Reducing power consumption in the cochlear implant is crucial to the development of future smaller sound processors. The commercial MP3000 sound coding strategy has been shown to be more efficient in power consumption to the standard ACE strategy. However in order to develop smaller sound processors, further battery life power savings are required. The aim of this study is to evaluate three experimental sets of MP3000 parameter sets, compared against the default ACE program. In the background for each of the four strategies, experimental noise reduction programs (SpatialNR and NR3) will also be in use.
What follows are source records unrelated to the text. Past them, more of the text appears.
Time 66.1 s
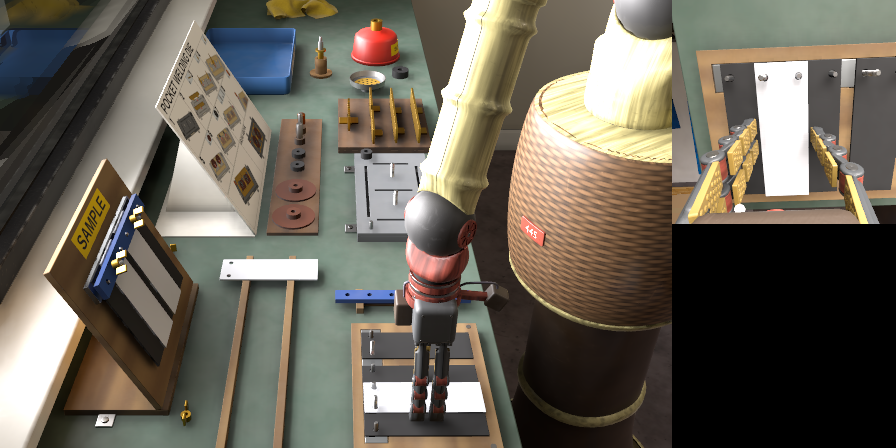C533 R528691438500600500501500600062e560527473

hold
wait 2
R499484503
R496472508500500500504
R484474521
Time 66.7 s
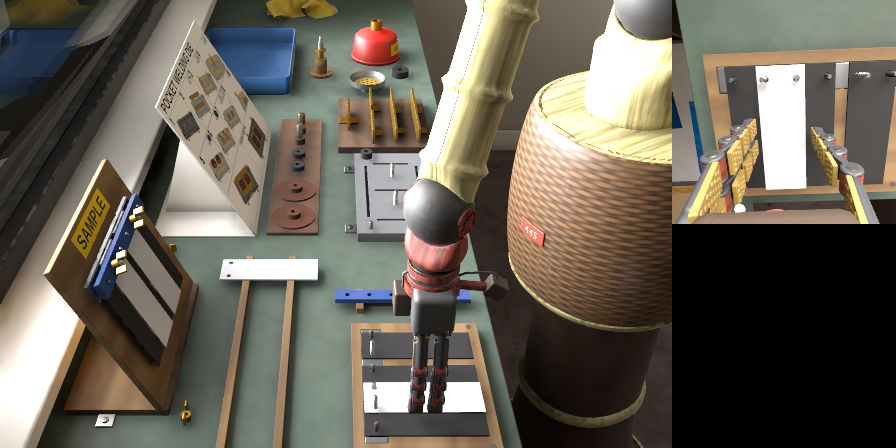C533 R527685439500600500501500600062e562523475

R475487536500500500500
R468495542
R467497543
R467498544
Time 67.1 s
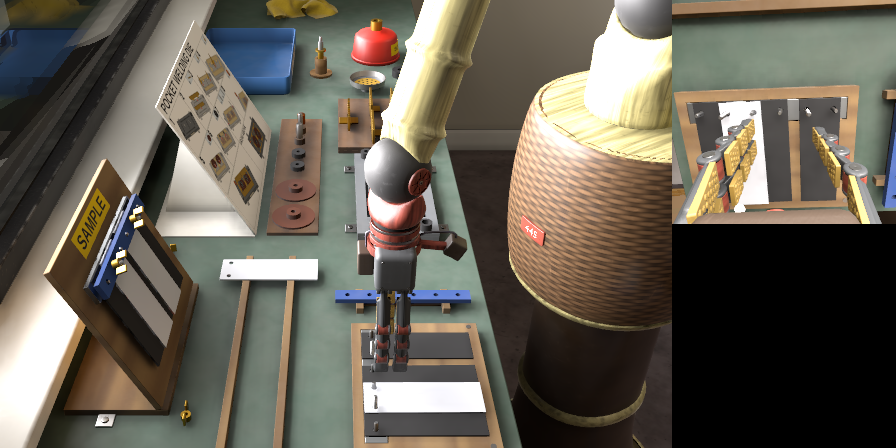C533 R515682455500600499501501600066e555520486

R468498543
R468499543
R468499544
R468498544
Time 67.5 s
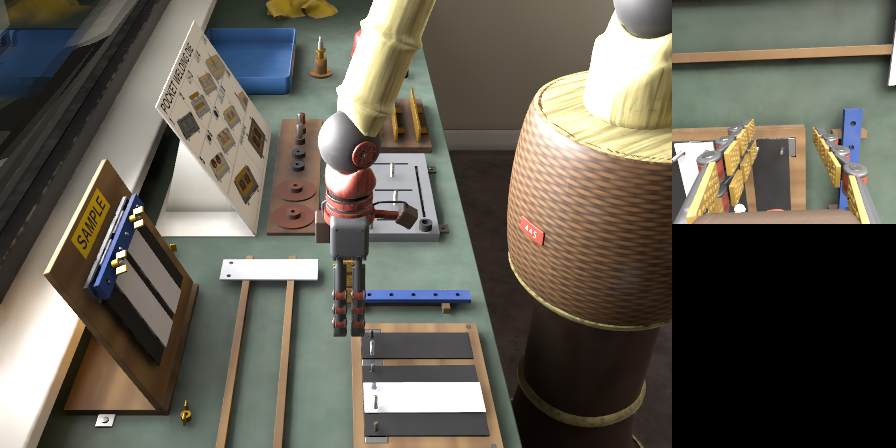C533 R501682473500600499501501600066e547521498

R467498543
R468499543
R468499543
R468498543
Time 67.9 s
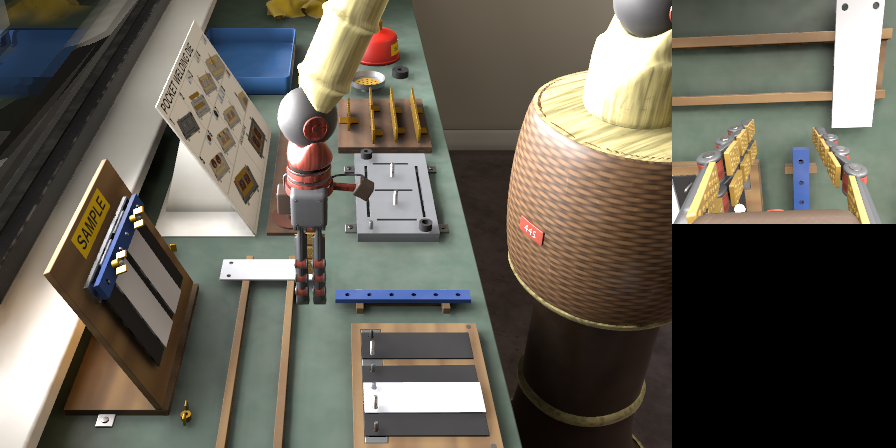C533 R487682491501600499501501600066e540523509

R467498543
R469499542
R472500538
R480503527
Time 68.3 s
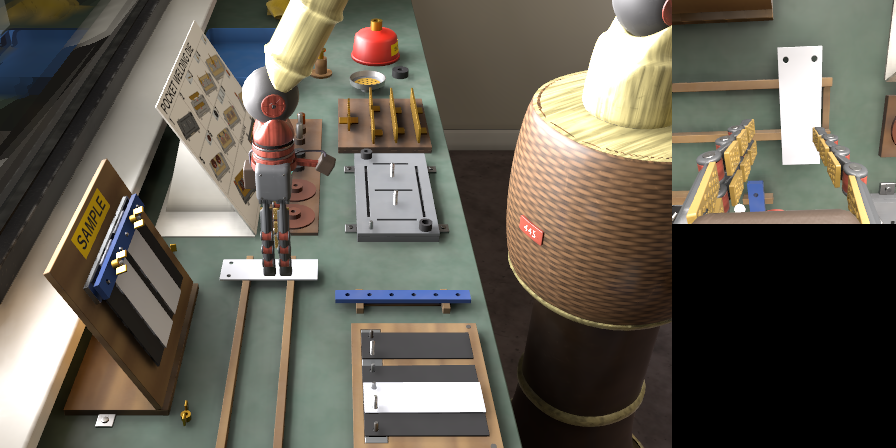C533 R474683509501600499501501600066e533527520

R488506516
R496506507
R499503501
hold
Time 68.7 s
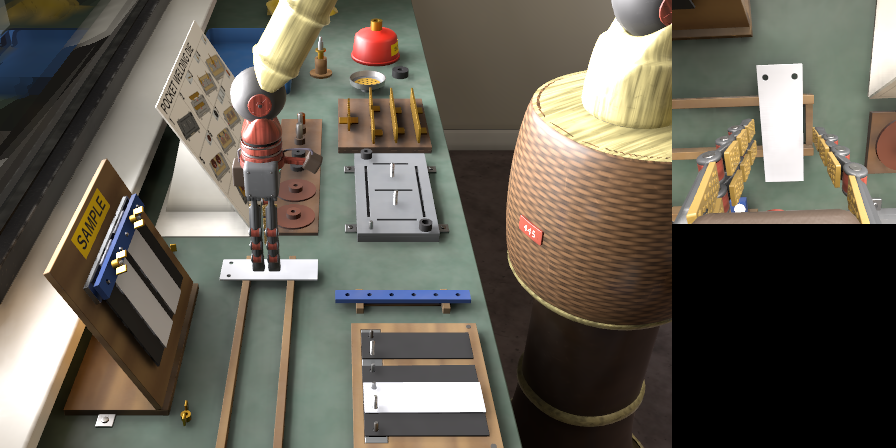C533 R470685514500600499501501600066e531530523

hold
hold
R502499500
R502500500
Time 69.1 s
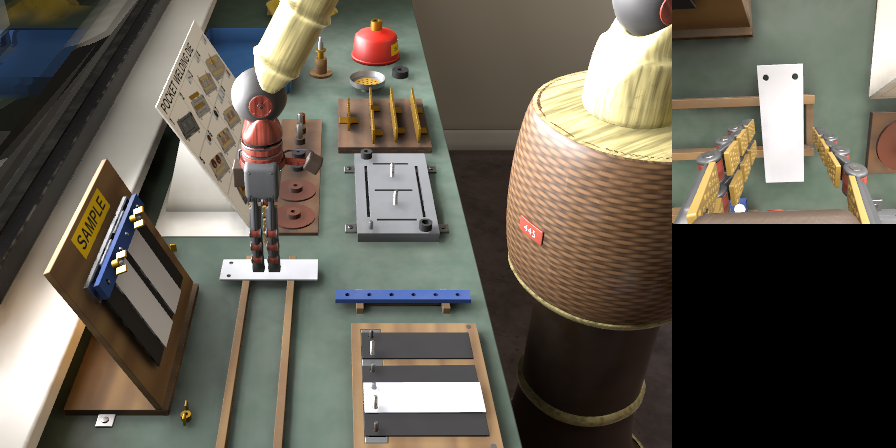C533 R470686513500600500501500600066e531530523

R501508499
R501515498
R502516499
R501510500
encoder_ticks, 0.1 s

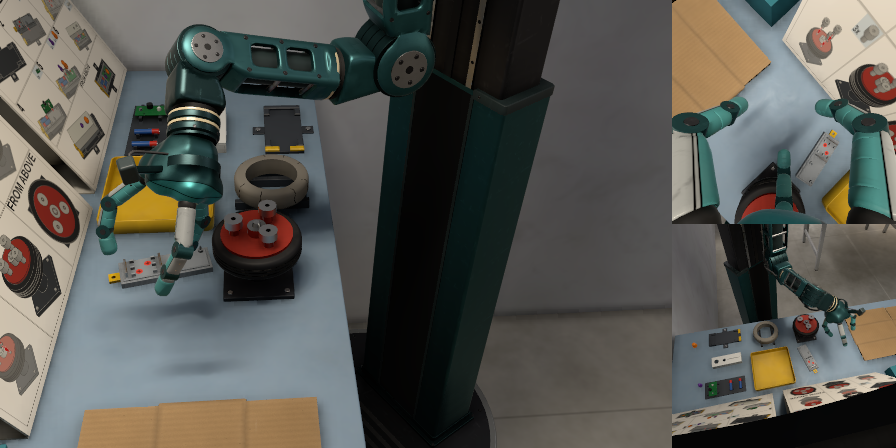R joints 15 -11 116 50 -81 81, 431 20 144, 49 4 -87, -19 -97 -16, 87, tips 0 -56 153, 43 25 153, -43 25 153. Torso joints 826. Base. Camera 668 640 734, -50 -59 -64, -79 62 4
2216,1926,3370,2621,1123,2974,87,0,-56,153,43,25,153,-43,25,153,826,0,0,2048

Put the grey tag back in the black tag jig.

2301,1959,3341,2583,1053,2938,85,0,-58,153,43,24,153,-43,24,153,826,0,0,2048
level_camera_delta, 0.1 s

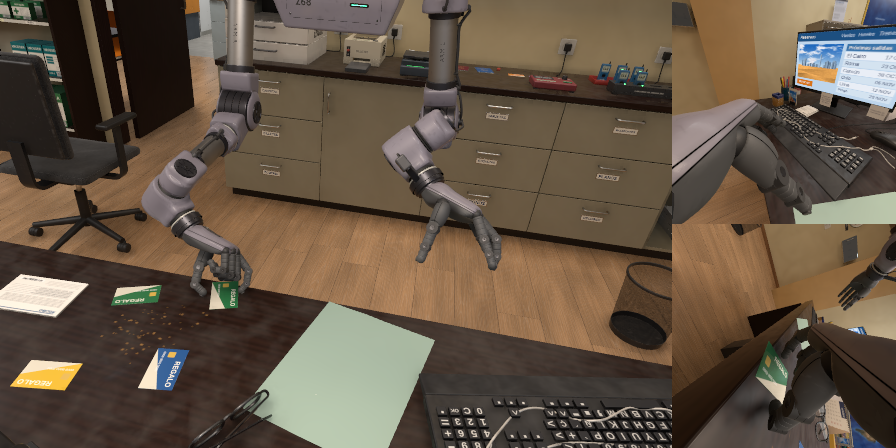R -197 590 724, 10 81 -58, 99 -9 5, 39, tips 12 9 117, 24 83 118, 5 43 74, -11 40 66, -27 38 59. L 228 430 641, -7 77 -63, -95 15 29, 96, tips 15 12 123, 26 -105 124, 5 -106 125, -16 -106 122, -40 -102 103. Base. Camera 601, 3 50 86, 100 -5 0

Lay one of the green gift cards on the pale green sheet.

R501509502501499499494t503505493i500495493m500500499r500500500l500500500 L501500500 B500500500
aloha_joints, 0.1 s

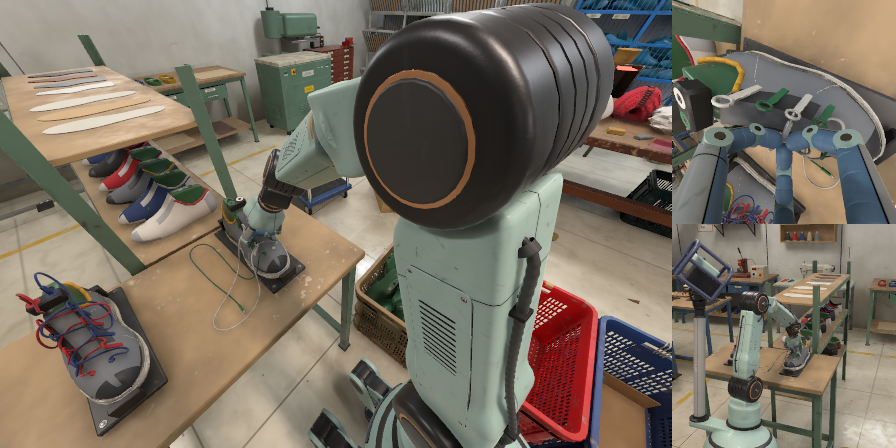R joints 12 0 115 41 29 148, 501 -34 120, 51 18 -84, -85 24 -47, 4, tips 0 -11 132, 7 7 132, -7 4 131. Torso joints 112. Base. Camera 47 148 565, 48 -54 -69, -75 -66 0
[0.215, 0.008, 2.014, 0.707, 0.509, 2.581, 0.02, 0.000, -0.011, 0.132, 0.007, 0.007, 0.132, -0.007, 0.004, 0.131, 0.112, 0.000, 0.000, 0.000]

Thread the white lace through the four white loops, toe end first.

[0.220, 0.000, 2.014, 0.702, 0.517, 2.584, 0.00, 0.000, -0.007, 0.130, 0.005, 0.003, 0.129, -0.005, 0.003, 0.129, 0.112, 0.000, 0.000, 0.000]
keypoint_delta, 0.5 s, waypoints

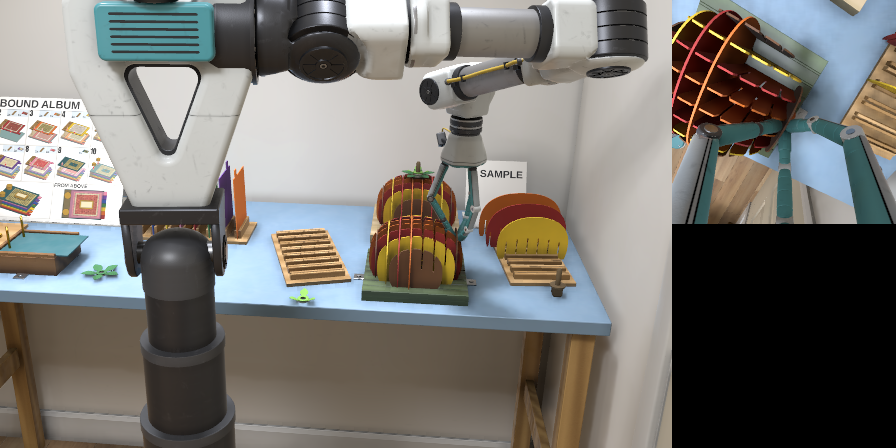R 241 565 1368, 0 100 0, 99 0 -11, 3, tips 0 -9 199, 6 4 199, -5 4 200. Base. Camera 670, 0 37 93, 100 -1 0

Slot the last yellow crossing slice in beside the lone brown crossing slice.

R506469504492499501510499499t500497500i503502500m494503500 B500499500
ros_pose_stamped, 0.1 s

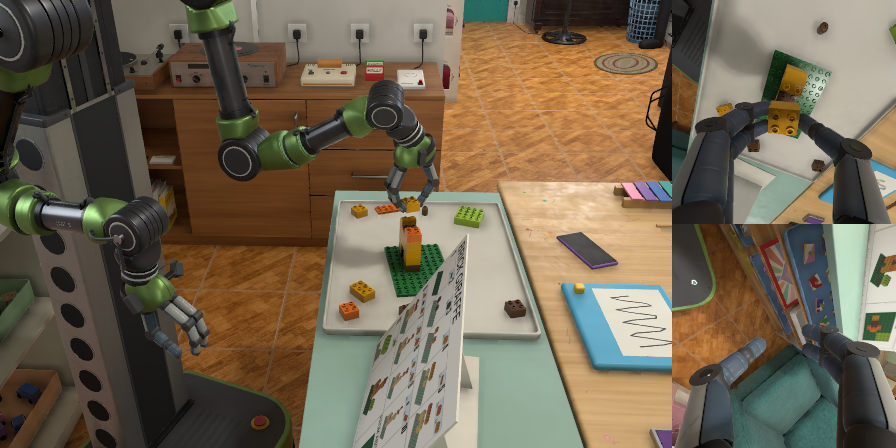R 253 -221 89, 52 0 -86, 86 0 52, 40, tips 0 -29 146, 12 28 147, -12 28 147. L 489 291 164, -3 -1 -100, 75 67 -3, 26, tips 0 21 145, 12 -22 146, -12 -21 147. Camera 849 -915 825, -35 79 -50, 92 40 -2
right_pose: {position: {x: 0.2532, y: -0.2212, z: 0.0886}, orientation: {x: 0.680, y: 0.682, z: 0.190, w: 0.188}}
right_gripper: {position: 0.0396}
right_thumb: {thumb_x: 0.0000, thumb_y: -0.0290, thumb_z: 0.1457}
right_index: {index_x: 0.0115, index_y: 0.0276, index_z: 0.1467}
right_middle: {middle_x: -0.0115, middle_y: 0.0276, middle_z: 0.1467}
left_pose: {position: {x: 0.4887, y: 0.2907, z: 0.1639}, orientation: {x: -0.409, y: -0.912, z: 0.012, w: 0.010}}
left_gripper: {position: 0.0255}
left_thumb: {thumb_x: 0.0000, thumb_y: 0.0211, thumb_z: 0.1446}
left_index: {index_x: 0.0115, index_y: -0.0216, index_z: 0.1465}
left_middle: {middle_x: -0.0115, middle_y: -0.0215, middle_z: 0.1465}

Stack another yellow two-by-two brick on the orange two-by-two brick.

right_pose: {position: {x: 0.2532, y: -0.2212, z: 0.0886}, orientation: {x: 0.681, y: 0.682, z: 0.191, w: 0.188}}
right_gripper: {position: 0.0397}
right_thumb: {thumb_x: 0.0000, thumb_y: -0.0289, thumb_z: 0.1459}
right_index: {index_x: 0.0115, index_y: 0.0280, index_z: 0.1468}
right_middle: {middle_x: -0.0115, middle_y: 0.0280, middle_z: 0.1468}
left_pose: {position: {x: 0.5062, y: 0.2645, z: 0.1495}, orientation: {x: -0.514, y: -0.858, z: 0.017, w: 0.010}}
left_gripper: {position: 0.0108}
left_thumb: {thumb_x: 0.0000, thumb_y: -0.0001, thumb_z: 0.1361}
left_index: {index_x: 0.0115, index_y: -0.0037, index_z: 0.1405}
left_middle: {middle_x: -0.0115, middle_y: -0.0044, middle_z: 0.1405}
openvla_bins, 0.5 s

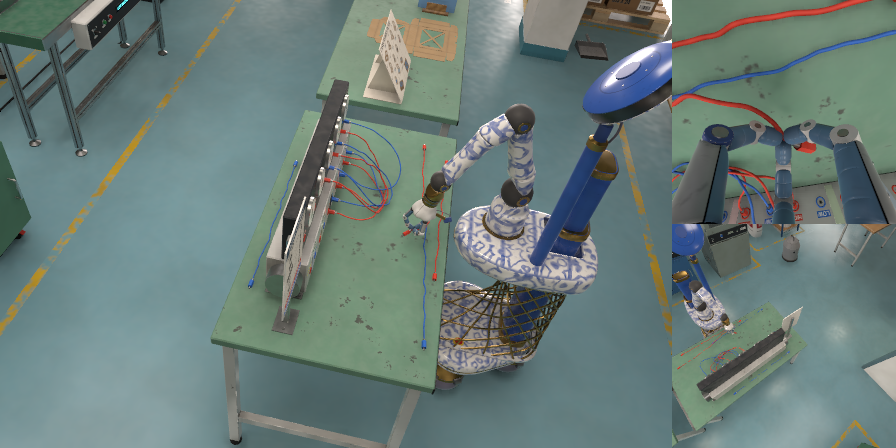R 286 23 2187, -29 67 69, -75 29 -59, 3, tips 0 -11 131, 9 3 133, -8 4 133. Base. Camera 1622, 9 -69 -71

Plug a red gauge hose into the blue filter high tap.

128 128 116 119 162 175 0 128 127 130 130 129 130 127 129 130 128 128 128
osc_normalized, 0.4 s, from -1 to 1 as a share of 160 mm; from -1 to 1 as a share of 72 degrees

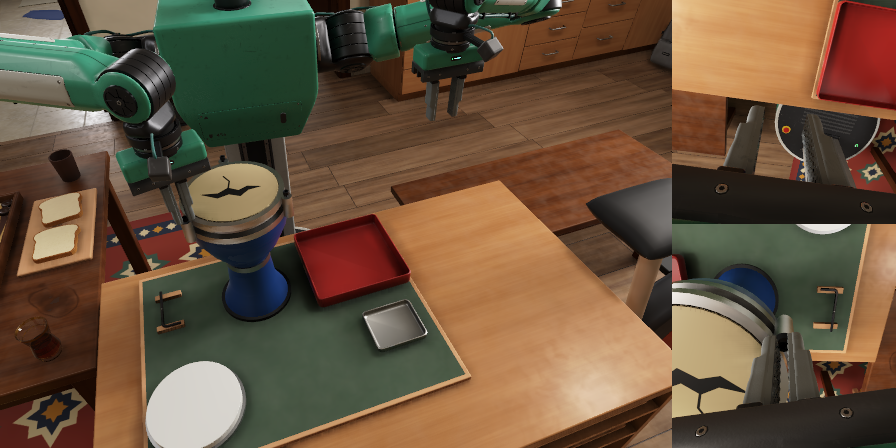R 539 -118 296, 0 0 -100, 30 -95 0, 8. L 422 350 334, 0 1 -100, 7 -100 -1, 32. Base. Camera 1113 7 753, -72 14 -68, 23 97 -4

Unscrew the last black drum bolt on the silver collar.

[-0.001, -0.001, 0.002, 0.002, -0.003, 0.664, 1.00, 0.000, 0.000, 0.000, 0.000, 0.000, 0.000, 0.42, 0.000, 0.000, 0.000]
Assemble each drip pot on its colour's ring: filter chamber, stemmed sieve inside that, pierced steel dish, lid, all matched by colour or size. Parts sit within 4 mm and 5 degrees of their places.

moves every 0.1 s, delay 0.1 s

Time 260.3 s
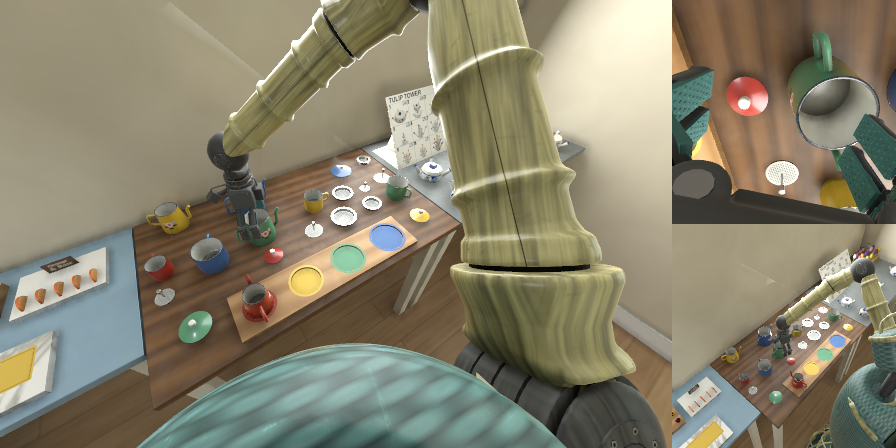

In an additional phase of the study, low stimulation rate ACE programs will also be evaluated against the default stimulation rate.
Study Type
INTERVENTIONAL
Allocation
RANDOMIZED
Purpose
TREATMENT
Masking
NONE
Enrollment
32
The HEARing CRC
Melbourne, Victoria, Australia
Word recognition scores in quiet
Word recognition scores in quiet for i) MP3000 strategy compared to default ACE strategy and ii) lower rate stimulation for ACE strategy
Time frame: Testing over 18 weeks
Sentence recognition scores in quiet
Sentence recognition scores in quiet for i) MP3000 strategy compared to ACE strategy and ii) lower rate stimulation for ACE strategy
Time frame: Testing over 18 weeks
Fundamental frequency (F0) discrimination
F0 discrimination for MP3000 strategy compared to the ACE baseline
Time frame: Testing over 18 weeks
Speech intelligibility and helpfulness subjective ratings
For MP3000 strategy compared to the default ACE baseline
Time frame: Testing over 18 weeks
Sentence in noise scores
Comparison of MP3000 program with Spatial NR and NR3 enabled versus disabled.